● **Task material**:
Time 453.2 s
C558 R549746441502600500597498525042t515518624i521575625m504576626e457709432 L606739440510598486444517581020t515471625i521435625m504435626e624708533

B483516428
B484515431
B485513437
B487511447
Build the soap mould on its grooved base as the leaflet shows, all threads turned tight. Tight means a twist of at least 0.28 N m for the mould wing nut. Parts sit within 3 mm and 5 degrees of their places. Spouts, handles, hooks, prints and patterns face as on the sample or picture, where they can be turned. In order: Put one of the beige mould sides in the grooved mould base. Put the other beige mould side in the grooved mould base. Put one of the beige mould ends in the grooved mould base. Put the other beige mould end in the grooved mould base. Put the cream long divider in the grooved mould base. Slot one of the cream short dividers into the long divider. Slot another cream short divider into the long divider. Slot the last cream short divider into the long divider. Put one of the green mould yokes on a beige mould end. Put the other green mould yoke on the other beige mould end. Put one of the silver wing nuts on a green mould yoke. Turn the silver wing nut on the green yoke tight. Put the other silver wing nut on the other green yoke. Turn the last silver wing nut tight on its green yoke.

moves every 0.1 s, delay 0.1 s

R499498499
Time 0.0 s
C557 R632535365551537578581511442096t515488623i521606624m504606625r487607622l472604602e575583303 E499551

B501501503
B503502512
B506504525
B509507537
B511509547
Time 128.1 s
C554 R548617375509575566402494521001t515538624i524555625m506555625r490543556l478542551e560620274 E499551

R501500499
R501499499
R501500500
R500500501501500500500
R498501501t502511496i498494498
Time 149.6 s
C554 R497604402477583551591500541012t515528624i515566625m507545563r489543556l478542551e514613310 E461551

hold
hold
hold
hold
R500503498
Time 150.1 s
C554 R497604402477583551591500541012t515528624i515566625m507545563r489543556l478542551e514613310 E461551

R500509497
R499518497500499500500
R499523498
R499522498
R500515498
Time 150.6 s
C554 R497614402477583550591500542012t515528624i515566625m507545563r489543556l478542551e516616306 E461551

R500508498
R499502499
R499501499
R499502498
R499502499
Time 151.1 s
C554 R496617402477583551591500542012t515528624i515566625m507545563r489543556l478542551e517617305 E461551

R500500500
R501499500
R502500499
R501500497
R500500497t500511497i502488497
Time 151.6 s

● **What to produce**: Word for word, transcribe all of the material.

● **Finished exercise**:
Time 453.2 s
C558 R549746441502600500597498525042t515518624i521575625m504576626e457709432 L606739440510598486444517581020t515471625i521435625m504435626e624708533

B483516428
B484515431
B485513437
B487511447
Build the soap mould on its grooved base as the leaflet shows, all threads turned tight. Tight means a twist of at least 0.28 N m for the mould wing nut. Parts sit within 3 mm and 5 degrees of their places. Spouts, handles, hooks, prints and patterns face as on the sample or picture, where they can be turned. In order: Put one of the beige mould sides in the grooved mould base. Put the other beige mould side in the grooved mould base. Put one of the beige mould ends in the grooved mould base. Put the other beige mould end in the grooved mould base. Put the cream long divider in the grooved mould base. Slot one of the cream short dividers into the long divider. Slot another cream short divider into the long divider. Slot the last cream short divider into the long divider. Put one of the green mould yokes on a beige mould end. Put the other green mould yoke on the other beige mould end. Put one of the silver wing nuts on a green mould yoke. Turn the silver wing nut on the green yoke tight. Put the other silver wing nut on the other green yoke. Turn the last silver wing nut tight on its green yoke.

moves every 0.1 s, delay 0.1 s

R499498499
Time 0.0 s
C557 R632535365551537578581511442096t515488623i521606624m504606625r487607622l472604602e575583303 E499551

B501501503
B503502512
B506504525
B509507537
B511509547
Time 128.1 s
C554 R548617375509575566402494521001t515538624i524555625m506555625r490543556l478542551e560620274 E499551

R501500499
R501499499
R501500500
R500500501501500500500
R498501501t502511496i498494498
Time 149.6 s
C554 R497604402477583551591500541012t515528624i515566625m507545563r489543556l478542551e514613310 E461551

hold
hold
hold
hold
R500503498
Time 150.1 s
C554 R497604402477583551591500541012t515528624i515566625m507545563r489543556l478542551e514613310 E461551

R500509497
R499518497500499500500
R499523498
R499522498
R500515498
Time 150.6 s
C554 R497614402477583550591500542012t515528624i515566625m507545563r489543556l478542551e516616306 E461551

R500508498
R499502499
R499501499
R499502498
R499502499
Time 151.1 s
C554 R496617402477583551591500542012t515528624i515566625m507545563r489543556l478542551e517617305 E461551

R500500500
R501499500
R502500499
R501500497
R500500497t500511497i502488497
Time 151.6 s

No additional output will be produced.